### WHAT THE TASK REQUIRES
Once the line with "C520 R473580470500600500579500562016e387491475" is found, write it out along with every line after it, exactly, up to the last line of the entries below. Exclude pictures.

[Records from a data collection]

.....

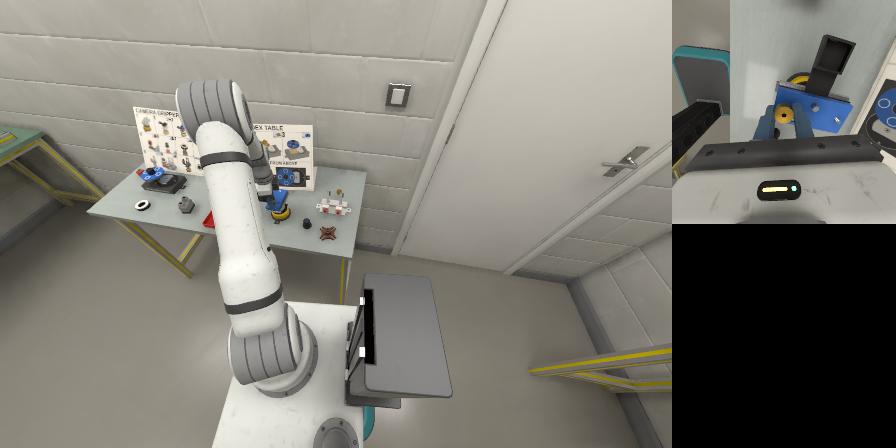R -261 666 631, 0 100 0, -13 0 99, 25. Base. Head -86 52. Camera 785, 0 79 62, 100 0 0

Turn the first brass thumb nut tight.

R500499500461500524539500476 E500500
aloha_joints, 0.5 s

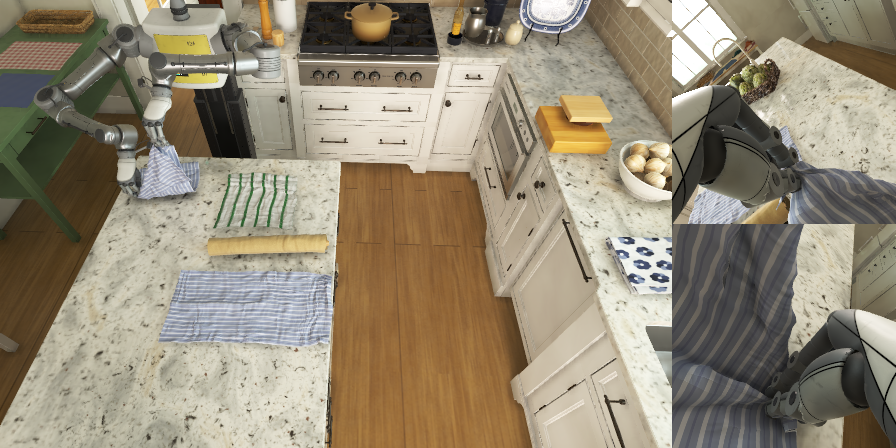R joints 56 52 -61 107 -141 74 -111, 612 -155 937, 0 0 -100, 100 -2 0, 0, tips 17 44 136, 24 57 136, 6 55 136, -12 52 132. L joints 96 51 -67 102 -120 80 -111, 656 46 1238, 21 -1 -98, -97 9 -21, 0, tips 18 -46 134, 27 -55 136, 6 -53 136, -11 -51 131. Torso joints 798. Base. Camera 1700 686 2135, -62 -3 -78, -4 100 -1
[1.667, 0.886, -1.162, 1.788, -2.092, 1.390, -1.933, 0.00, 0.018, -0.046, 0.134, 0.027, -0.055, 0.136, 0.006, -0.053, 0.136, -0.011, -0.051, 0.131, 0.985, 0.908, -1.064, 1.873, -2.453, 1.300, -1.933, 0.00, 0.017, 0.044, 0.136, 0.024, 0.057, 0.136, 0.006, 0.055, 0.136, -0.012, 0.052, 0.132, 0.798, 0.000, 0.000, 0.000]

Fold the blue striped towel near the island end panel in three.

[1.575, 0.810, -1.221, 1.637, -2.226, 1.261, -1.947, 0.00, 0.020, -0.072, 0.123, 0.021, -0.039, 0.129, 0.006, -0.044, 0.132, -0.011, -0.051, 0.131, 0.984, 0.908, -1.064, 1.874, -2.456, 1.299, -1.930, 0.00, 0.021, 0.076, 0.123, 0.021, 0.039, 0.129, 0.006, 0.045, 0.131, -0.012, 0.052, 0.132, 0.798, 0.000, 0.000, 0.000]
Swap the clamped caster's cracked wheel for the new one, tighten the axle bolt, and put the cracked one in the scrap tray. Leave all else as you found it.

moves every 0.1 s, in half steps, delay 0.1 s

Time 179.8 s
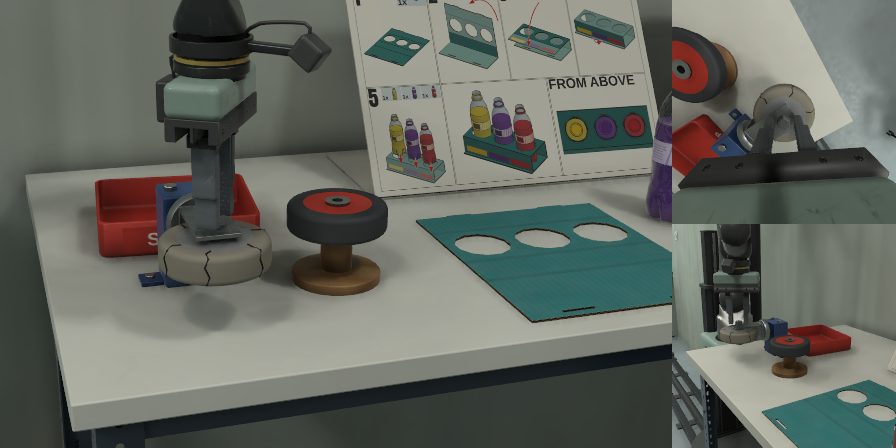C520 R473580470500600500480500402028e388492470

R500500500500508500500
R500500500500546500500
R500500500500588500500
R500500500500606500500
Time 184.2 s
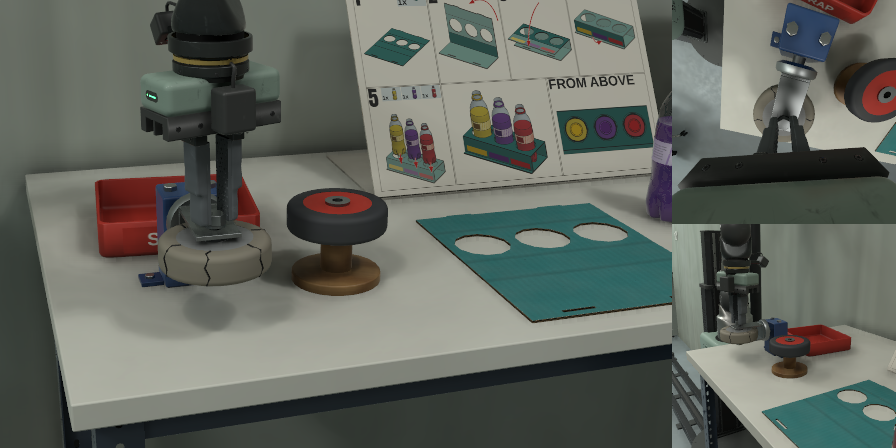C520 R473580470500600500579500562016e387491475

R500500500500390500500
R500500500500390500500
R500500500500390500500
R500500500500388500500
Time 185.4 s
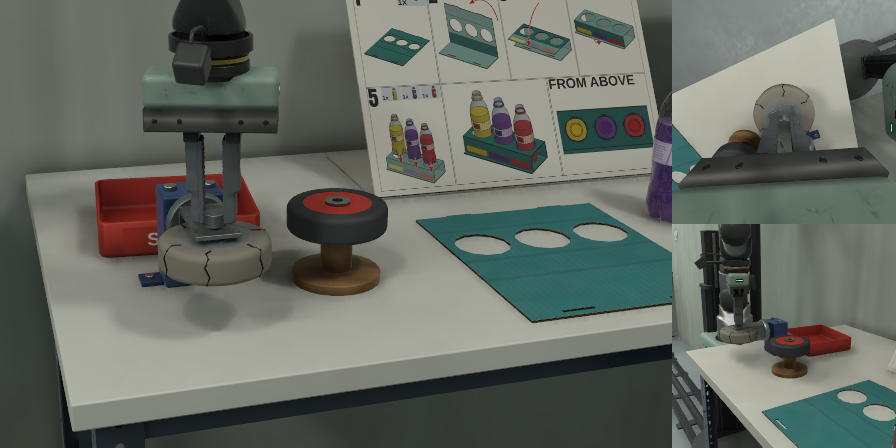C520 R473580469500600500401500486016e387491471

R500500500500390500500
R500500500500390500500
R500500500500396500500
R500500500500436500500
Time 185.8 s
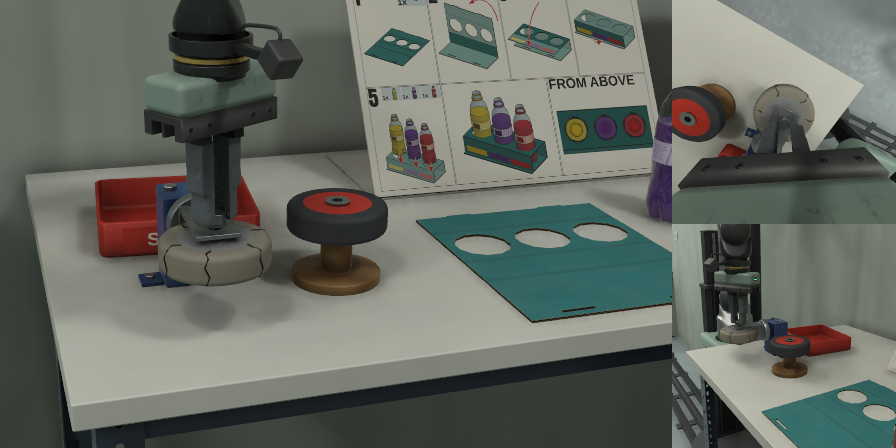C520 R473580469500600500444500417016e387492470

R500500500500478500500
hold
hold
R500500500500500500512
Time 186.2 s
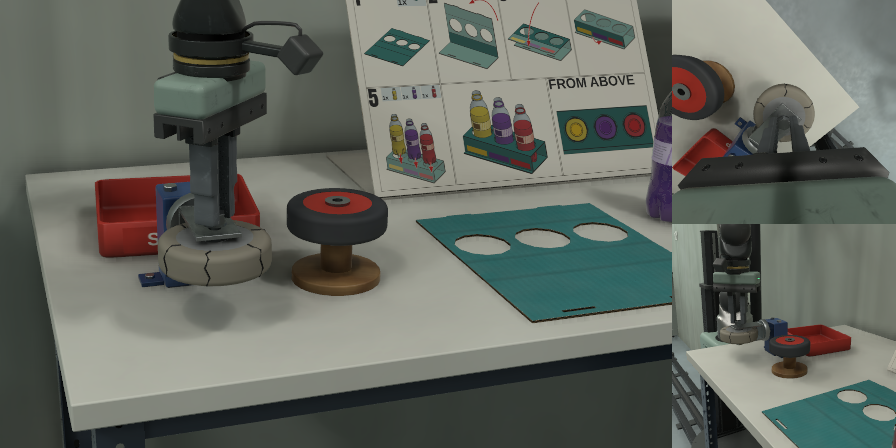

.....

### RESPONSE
C520 R473580470500600500579500562016e387491475

R500500500500390500500
R500500500500390500500
R500500500500390500500
R500500500500388500500
Time 185.4 s
C520 R473580469500600500401500486016e387491471

R500500500500390500500
R500500500500390500500
R500500500500396500500
R500500500500436500500
Time 185.8 s
C520 R473580469500600500444500417016e387492470

R500500500500478500500
hold
hold
R500500500500500500512
Time 186.2 s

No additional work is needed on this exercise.